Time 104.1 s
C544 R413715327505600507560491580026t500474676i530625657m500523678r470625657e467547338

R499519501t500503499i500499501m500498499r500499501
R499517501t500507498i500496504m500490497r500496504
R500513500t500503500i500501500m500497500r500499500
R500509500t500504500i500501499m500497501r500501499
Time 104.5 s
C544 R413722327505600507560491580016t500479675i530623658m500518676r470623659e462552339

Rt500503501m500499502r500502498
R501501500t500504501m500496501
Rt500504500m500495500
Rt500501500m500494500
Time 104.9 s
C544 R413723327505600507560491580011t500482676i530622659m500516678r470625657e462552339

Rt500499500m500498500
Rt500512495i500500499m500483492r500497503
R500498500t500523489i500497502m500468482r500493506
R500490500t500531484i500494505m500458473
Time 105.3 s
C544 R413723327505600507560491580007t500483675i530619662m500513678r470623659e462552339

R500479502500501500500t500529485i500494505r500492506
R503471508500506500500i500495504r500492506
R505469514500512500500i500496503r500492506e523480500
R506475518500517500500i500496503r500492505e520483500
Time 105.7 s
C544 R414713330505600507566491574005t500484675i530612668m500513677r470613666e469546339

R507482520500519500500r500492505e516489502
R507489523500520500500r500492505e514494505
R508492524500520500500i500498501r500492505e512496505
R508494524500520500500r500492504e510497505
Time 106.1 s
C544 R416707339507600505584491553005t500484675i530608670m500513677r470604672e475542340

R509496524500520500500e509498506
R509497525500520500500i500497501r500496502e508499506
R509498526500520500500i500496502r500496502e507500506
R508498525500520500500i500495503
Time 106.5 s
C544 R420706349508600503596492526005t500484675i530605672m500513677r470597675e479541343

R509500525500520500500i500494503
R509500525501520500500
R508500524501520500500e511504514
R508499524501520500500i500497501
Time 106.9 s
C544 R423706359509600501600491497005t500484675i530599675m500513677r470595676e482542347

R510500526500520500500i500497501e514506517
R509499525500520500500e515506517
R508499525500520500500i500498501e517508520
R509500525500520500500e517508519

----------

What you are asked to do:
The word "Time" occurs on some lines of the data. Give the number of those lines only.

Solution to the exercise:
8